TikTok hasn’t done much to help its cause. While the company has made efforts to shore up its protection of U.S. user data, including a commitment to route all the data through servers run by U.S. tech firm Oracle, it has also admitted that the data can be accessed by employees in China. A bigger breach came to light this week, when ByteDance revealed it had fired four employees—two each in the United States and China—for using TikTok data to surveil journalists who were covering the company. 
“The misconduct of certain individuals, who are no longer employed at ByteDance, was an egregious misuse of their authority to obtain access to user data,” Oberwetter said. “This misbehavior is unacceptable, and not in line with our efforts across TikTok to earn the trust of our users.”
TikTok’s sympathizers in Washington, however, are dwindling in number.
“This has been brought on by TikTok, not by the U.S. government,” said Junaid Islam, a cybersecurity and secure communications expert and partner at security advisory firm OODA. While TikTok insists that it is not beholden to the Chinese government, the fact that the company has still not made more of an effort to completely wall off its data from China raises the question of its “ulterior motives,” Islam said.
There are other experts, however, who say the campaign against TikTok is motivated more by political considerations than security ones, arguing that the social media app is no different than U.S. counterparts such as Facebook or Snapchat in simply trying to make money through advertising. 
“I think what people don’t seem to understand is that TikTok is not an organ of the Communist Party, and it is a fallacy to continually repeat the fact that any Chinese company is, in fact, indistinguishable from the state and has no purpose other than to advance the political and military objectives of the Chinese government when it’s obviously a commercial company,” said Milton Mueller, a professor at the Georgia Institute of Technology’s School of Public Policy. “It’s interested in selling advertising and needs to be looked at in that way.” 

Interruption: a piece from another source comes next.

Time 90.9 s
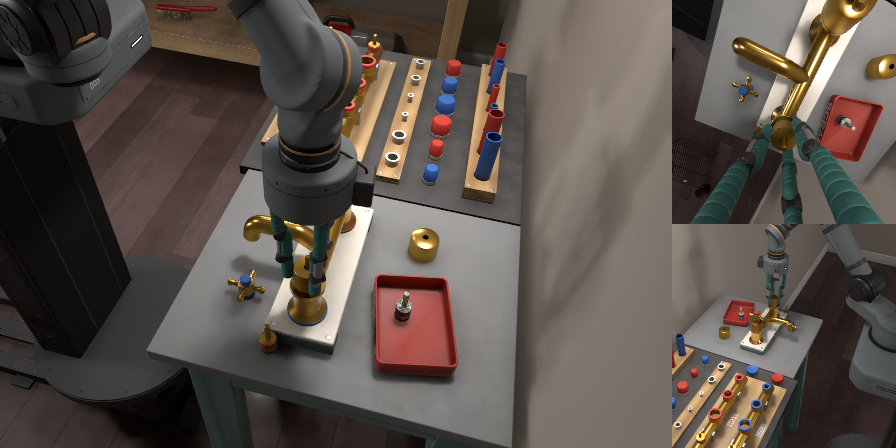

Mueller advocates a more measured approach, such as using existing U.S. privacy laws and ensuring TikTok is in compliance with them. “It is a personal privacy issue, not a national security issue,” he said. TikTok has employed a similar approach in its criticism of the calls for a ban.
We’re disappointed that Congress has moved to ban TikTok on government devices—a political gesture that will do nothing to advance national security interests—rather than encouraging the administration to conclude its national security review,” Oberwetter said, also criticizing the state governments that have individually banned TikTok as “jumping on the political bandwagon … based on unfounded falsehoods.”
With more China hawks circling by the day, however, it remains to be seen how long the Biden administration can slow-walk its response—and whether the platform’s days in the United States are genuinely numbered. 
“I don’t know why it hasn’t happened yet,” Islam said, referring to the security agreement between TikTok and the U.S. government. “But too much time has passed.”